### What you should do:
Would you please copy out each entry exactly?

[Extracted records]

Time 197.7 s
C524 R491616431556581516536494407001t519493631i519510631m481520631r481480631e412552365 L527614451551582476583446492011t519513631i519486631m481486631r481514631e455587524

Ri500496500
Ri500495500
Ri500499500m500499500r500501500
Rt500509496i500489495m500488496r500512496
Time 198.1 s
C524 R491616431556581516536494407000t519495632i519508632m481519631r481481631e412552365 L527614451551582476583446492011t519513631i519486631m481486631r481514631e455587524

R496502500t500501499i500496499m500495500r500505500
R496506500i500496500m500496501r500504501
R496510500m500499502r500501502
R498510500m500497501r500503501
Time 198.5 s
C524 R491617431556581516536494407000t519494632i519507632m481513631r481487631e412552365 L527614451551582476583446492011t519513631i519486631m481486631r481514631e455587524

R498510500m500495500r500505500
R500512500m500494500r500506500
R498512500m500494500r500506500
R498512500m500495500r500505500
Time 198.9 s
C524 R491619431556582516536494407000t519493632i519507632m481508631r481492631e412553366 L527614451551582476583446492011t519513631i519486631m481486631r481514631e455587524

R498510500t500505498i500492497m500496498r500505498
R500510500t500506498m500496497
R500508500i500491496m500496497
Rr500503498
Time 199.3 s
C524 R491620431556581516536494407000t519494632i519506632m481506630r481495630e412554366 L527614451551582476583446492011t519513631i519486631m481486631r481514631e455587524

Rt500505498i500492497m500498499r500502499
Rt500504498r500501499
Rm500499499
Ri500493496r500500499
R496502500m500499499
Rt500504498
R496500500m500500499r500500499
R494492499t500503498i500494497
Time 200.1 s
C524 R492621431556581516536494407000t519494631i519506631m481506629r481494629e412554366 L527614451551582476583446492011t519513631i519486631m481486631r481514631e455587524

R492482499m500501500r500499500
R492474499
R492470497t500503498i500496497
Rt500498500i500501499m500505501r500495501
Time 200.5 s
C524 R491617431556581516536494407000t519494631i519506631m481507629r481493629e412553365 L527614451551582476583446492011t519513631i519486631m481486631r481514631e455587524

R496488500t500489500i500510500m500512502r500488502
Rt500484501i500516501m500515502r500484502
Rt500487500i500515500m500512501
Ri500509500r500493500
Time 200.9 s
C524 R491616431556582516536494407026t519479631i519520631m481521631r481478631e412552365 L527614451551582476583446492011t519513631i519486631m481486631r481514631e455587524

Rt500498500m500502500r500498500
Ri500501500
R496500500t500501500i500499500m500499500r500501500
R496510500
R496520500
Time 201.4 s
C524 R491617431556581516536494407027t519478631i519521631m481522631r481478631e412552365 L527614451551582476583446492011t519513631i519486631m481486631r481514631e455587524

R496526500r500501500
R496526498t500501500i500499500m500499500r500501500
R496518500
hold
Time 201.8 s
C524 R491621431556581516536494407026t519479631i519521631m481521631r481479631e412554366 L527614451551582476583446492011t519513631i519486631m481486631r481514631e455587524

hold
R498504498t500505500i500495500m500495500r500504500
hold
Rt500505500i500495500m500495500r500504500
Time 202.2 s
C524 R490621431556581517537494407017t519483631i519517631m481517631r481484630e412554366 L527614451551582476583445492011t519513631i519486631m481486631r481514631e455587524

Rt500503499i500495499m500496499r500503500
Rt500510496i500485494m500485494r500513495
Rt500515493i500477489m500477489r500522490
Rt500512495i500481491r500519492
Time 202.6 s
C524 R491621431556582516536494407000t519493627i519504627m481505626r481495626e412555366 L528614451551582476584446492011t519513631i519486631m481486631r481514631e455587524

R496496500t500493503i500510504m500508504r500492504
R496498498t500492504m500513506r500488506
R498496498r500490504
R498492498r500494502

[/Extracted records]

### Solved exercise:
Time 197.7 s
C524 R491616431556581516536494407001t519493631i519510631m481520631r481480631e412552365 L527614451551582476583446492011t519513631i519486631m481486631r481514631e455587524

Ri500496500
Ri500495500
Ri500499500m500499500r500501500
Rt500509496i500489495m500488496r500512496
Time 198.1 s
C524 R491616431556581516536494407000t519495632i519508632m481519631r481481631e412552365 L527614451551582476583446492011t519513631i519486631m481486631r481514631e455587524

R496502500t500501499i500496499m500495500r500505500
R496506500i500496500m500496501r500504501
R496510500m500499502r500501502
R498510500m500497501r500503501
Time 198.5 s
C524 R491617431556581516536494407000t519494632i519507632m481513631r481487631e412552365 L527614451551582476583446492011t519513631i519486631m481486631r481514631e455587524

R498510500m500495500r500505500
R500512500m500494500r500506500
R498512500m500494500r500506500
R498512500m500495500r500505500
Time 198.9 s
C524 R491619431556582516536494407000t519493632i519507632m481508631r481492631e412553366 L527614451551582476583446492011t519513631i519486631m481486631r481514631e455587524

R498510500t500505498i500492497m500496498r500505498
R500510500t500506498m500496497
R500508500i500491496m500496497
Rr500503498
Time 199.3 s
C524 R491620431556581516536494407000t519494632i519506632m481506630r481495630e412554366 L527614451551582476583446492011t519513631i519486631m481486631r481514631e455587524

Rt500505498i500492497m500498499r500502499
Rt500504498r500501499
Rm500499499
Ri500493496r500500499
R496502500m500499499
Rt500504498
R496500500m500500499r500500499
R494492499t500503498i500494497
Time 200.1 s
C524 R492621431556581516536494407000t519494631i519506631m481506629r481494629e412554366 L527614451551582476583446492011t519513631i519486631m481486631r481514631e455587524

R492482499m500501500r500499500
R492474499
R492470497t500503498i500496497
Rt500498500i500501499m500505501r500495501
Time 200.5 s
C524 R491617431556581516536494407000t519494631i519506631m481507629r481493629e412553365 L527614451551582476583446492011t519513631i519486631m481486631r481514631e455587524

R496488500t500489500i500510500m500512502r500488502
Rt500484501i500516501m500515502r500484502
Rt500487500i500515500m500512501
Ri500509500r500493500
Time 200.9 s
C524 R491616431556582516536494407026t519479631i519520631m481521631r481478631e412552365 L527614451551582476583446492011t519513631i519486631m481486631r481514631e455587524

Rt500498500m500502500r500498500
Ri500501500
R496500500t500501500i500499500m500499500r500501500
R496510500
R496520500
Time 201.4 s
C524 R491617431556581516536494407027t519478631i519521631m481522631r481478631e412552365 L527614451551582476583446492011t519513631i519486631m481486631r481514631e455587524

R496526500r500501500
R496526498t500501500i500499500m500499500r500501500
R496518500
hold
Time 201.8 s
C524 R491621431556581516536494407026t519479631i519521631m481521631r481479631e412554366 L527614451551582476583446492011t519513631i519486631m481486631r481514631e455587524

hold
R498504498t500505500i500495500m500495500r500504500
hold
Rt500505500i500495500m500495500r500504500
Time 202.2 s
C524 R490621431556581517537494407017t519483631i519517631m481517631r481484630e412554366 L527614451551582476583445492011t519513631i519486631m481486631r481514631e455587524

Rt500503499i500495499m500496499r500503500
Rt500510496i500485494m500485494r500513495
Rt500515493i500477489m500477489r500522490
Rt500512495i500481491r500519492
Time 202.6 s
C524 R491621431556582516536494407000t519493627i519504627m481505626r481495626e412555366 L528614451551582476584446492011t519513631i519486631m481486631r481514631e455587524

R496496500t500493503i500510504m500508504r500492504
R496498498t500492504m500513506r500488506
R498496498r500490504
R498492498r500494502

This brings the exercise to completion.